Scientific basis: Heart failure (HF) affects 64 million people globally and causes sudden death. Cardiac fibrosis (CF) drives HF creating a need to image CF and therapeutically target it. Current imaging technologies do not directly measure CF and no specific antifibrotic drugs are available. Secreted matricellular proteins have been shown to inhibit CF and preserve cardiac contractility in vivo by inhibiting TGFβ signalling. An engineered effector T cell immunotherapy targeting myofibroblasts was reported to treat cardiac fibrosis in mice. Moreover, regulatory T cell (Treg) therapy has been proposed as a candidate to counteract cardiac inflammation- induced CF. But, cell therapy homing, survival and function of the cells at the target sites remain elusive. To develop advanced methods to diagnose CF and quantify cell therapy distribution in the body, this project will employ non-invasive in vivo imaging for cell tracking (Fruhwirth) alongside direct quantification of fibrosis (Phinikaridou) to monitor the effectiveness of novel anti-CF therapies.

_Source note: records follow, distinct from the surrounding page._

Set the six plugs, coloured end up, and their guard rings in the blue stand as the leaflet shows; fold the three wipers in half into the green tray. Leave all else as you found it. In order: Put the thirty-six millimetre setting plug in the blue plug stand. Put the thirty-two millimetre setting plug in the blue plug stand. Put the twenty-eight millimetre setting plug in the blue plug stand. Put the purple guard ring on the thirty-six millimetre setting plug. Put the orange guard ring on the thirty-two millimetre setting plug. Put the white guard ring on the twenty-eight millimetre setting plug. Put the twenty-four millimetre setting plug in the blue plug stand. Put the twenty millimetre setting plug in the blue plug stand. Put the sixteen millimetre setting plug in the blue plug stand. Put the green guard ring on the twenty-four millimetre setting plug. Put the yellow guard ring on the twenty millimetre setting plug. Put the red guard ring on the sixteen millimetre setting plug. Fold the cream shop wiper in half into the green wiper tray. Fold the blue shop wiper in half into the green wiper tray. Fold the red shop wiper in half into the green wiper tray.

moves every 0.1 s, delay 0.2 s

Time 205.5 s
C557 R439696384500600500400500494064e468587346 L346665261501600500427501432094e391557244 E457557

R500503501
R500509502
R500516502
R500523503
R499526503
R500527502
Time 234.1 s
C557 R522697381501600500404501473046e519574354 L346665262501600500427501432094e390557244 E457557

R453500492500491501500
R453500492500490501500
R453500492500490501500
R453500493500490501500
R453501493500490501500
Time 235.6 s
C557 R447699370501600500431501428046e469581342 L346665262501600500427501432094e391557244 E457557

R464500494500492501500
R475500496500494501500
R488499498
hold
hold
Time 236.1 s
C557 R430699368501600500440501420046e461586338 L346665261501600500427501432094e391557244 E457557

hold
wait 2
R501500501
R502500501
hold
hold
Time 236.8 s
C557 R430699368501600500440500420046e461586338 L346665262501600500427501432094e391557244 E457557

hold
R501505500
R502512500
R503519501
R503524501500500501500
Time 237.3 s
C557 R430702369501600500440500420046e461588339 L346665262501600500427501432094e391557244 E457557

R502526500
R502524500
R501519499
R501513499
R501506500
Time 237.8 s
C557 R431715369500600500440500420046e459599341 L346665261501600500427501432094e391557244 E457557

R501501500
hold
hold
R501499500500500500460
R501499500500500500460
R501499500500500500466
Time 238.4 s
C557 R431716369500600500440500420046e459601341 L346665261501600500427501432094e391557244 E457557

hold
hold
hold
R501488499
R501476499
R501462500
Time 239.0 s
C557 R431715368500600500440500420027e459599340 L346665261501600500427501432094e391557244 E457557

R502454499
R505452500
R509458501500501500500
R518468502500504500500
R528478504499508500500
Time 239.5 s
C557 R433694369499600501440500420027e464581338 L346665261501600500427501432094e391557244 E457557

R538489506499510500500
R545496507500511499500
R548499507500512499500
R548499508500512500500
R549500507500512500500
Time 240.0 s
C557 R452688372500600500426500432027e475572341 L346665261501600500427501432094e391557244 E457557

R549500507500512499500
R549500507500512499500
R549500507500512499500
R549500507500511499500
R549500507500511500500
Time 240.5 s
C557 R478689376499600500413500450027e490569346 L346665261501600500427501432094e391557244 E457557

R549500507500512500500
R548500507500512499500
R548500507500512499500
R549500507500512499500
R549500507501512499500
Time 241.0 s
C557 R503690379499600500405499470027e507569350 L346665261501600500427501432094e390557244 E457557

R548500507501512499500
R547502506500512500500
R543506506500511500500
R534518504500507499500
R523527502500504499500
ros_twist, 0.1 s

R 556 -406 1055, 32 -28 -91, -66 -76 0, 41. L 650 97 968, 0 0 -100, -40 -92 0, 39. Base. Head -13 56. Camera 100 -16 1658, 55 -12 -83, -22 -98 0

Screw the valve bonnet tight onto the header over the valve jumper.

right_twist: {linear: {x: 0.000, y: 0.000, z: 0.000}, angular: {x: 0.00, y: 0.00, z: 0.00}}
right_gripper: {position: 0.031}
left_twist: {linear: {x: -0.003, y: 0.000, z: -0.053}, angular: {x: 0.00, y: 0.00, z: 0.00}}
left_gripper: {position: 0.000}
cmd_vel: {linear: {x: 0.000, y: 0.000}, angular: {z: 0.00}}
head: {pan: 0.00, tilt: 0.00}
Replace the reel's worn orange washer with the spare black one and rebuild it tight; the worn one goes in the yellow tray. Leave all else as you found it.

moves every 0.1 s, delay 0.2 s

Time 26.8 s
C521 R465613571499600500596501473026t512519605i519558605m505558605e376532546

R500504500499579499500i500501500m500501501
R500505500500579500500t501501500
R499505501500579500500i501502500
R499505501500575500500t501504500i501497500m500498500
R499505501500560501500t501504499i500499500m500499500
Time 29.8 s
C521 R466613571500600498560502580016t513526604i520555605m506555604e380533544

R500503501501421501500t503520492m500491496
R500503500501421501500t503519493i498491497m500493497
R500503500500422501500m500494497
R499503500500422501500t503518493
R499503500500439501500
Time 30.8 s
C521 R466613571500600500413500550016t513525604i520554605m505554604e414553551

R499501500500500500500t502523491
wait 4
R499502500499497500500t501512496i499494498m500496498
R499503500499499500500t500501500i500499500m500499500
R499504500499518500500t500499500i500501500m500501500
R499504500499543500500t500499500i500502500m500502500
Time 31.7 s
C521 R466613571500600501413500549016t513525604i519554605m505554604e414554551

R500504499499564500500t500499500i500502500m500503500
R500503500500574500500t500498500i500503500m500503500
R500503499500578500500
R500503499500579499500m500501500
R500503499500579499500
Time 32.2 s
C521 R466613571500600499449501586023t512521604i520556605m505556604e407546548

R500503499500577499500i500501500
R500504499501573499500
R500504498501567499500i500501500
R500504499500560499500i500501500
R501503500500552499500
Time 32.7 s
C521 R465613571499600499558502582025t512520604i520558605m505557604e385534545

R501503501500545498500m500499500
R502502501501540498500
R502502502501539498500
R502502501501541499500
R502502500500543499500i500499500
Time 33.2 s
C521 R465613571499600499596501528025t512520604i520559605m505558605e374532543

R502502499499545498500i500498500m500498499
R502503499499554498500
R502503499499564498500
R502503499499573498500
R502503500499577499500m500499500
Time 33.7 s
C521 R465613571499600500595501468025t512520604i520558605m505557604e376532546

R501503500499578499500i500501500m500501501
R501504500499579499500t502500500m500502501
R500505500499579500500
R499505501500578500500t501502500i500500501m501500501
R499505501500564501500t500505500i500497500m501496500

Aims & objectives for each year
(1) Establish an in vivo animal model of CF and use fibrosis-specific MRI-probes to quantify the therapeutic window (Year 1).
(2) Engineer and in vitro characterise Tregs to release a protein with proven activity against CF (AF-Tregs) (Year 1).
(3) Administer AF-Tregs in vivo and quantify homing and survival in healthy and diseased hearts by molecular PET to detect the cell therapy (Year 2).
(4) Employ PET/MRI imaging to quantify AF-Treg efficacy alongside monitoring of disease status/treatment outcome using the fibrosis-specific MRI-probes (Year 2.5 to 3.5)
Techniques
o Immune cell isolation, purification, and culture (focus on Tregs)
o Treg engineering (to secret an anti-fibrotic protein and be traceable in vivo)
o Characterise Tregs (flow cytometry and imaging reporter)
o Mouse husbandry, handling, and surgical techniques.
o In vivo PET and cardiac MRI.
o Ex vivo histology, proteomics, western blotting, ELISA.